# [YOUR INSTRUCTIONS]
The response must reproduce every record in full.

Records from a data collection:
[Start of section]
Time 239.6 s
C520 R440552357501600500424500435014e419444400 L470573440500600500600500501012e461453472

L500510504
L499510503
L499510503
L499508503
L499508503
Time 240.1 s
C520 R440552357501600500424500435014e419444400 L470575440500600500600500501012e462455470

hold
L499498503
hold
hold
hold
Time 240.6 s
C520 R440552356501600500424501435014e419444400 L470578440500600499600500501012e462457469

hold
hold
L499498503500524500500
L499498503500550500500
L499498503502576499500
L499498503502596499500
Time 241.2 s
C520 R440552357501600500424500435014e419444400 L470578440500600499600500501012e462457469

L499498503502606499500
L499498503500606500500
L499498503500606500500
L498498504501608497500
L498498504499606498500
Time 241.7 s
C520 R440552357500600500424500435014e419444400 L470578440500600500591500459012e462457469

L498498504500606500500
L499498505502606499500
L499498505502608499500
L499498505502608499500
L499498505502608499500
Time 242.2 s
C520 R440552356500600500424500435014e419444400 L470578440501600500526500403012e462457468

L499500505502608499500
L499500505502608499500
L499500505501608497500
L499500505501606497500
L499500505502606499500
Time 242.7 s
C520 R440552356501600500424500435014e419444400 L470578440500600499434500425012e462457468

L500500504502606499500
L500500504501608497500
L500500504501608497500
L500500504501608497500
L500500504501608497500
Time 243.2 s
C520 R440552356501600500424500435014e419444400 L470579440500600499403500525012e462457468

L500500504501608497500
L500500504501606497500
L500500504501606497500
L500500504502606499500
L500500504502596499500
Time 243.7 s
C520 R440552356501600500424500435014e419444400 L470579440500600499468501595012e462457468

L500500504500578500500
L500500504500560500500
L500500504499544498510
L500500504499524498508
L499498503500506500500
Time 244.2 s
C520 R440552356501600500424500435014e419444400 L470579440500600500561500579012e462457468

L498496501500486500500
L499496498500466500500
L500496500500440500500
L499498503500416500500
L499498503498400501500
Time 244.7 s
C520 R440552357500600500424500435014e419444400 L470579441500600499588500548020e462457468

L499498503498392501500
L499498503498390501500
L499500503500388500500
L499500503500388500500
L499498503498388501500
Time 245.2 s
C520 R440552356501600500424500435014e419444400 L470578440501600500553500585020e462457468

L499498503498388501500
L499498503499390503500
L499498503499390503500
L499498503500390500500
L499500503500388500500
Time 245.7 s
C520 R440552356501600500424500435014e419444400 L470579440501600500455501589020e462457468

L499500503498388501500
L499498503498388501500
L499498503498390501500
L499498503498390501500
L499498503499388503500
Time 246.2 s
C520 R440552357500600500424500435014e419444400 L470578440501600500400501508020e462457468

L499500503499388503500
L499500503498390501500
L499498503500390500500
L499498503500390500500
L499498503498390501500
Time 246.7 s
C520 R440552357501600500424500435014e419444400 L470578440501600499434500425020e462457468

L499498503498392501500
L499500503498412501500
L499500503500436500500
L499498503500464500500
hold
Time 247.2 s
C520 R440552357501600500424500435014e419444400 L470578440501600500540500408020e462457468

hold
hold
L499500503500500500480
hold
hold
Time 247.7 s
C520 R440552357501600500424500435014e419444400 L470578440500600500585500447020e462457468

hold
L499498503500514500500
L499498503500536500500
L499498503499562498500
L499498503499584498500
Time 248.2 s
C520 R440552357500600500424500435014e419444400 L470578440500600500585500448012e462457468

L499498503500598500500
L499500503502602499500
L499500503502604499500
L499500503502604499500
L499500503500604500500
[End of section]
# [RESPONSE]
Time 239.6 s
C520 R440552357501600500424500435014e419444400 L470573440500600500600500501012e461453472

L500510504
L499510503
L499510503
L499508503
L499508503
Time 240.1 s
C520 R440552357501600500424500435014e419444400 L470575440500600500600500501012e462455470

hold
L499498503
hold
hold
hold
Time 240.6 s
C520 R440552356501600500424501435014e419444400 L470578440500600499600500501012e462457469

hold
hold
L499498503500524500500
L499498503500550500500
L499498503502576499500
L499498503502596499500
Time 241.2 s
C520 R440552357501600500424500435014e419444400 L470578440500600499600500501012e462457469

L499498503502606499500
L499498503500606500500
L499498503500606500500
L498498504501608497500
L498498504499606498500
Time 241.7 s
C520 R440552357500600500424500435014e419444400 L470578440500600500591500459012e462457469

L498498504500606500500
L499498505502606499500
L499498505502608499500
L499498505502608499500
L499498505502608499500
Time 242.2 s
C520 R440552356500600500424500435014e419444400 L470578440501600500526500403012e462457468

L499500505502608499500
L499500505502608499500
L499500505501608497500
L499500505501606497500
L499500505502606499500
Time 242.7 s
C520 R440552356501600500424500435014e419444400 L470578440500600499434500425012e462457468

L500500504502606499500
L500500504501608497500
L500500504501608497500
L500500504501608497500
L500500504501608497500
Time 243.2 s
C520 R440552356501600500424500435014e419444400 L470579440500600499403500525012e462457468

L500500504501608497500
L500500504501606497500
L500500504501606497500
L500500504502606499500
L500500504502596499500
Time 243.7 s
C520 R440552356501600500424500435014e419444400 L470579440500600499468501595012e462457468

L500500504500578500500
L500500504500560500500
L500500504499544498510
L500500504499524498508
L499498503500506500500
Time 244.2 s
C520 R440552356501600500424500435014e419444400 L470579440500600500561500579012e462457468

L498496501500486500500
L499496498500466500500
L500496500500440500500
L499498503500416500500
L499498503498400501500
Time 244.7 s
C520 R440552357500600500424500435014e419444400 L470579441500600499588500548020e462457468

L499498503498392501500
L499498503498390501500
L499500503500388500500
L499500503500388500500
L499498503498388501500
Time 245.2 s
C520 R440552356501600500424500435014e419444400 L470578440501600500553500585020e462457468

L499498503498388501500
L499498503499390503500
L499498503499390503500
L499498503500390500500
L499500503500388500500
Time 245.7 s
C520 R440552356501600500424500435014e419444400 L470579440501600500455501589020e462457468

L499500503498388501500
L499498503498388501500
L499498503498390501500
L499498503498390501500
L499498503499388503500
Time 246.2 s
C520 R440552357500600500424500435014e419444400 L470578440501600500400501508020e462457468

L499500503499388503500
L499500503498390501500
L499498503500390500500
L499498503500390500500
L499498503498390501500
Time 246.7 s
C520 R440552357501600500424500435014e419444400 L470578440501600499434500425020e462457468

L499498503498392501500
L499500503498412501500
L499500503500436500500
L499498503500464500500
hold
Time 247.2 s
C520 R440552357501600500424500435014e419444400 L470578440501600500540500408020e462457468

hold
hold
L499500503500500500480
hold
hold
Time 247.7 s
C520 R440552357501600500424500435014e419444400 L470578440500600500585500447020e462457468

hold
L499498503500514500500
L499498503500536500500
L499498503499562498500
L499498503499584498500
Time 248.2 s
C520 R440552357500600500424500435014e419444400 L470578440500600500585500448012e462457468

L499498503500598500500
L499500503502602499500
L499500503502604499500
L499500503502604499500
L499500503500604500500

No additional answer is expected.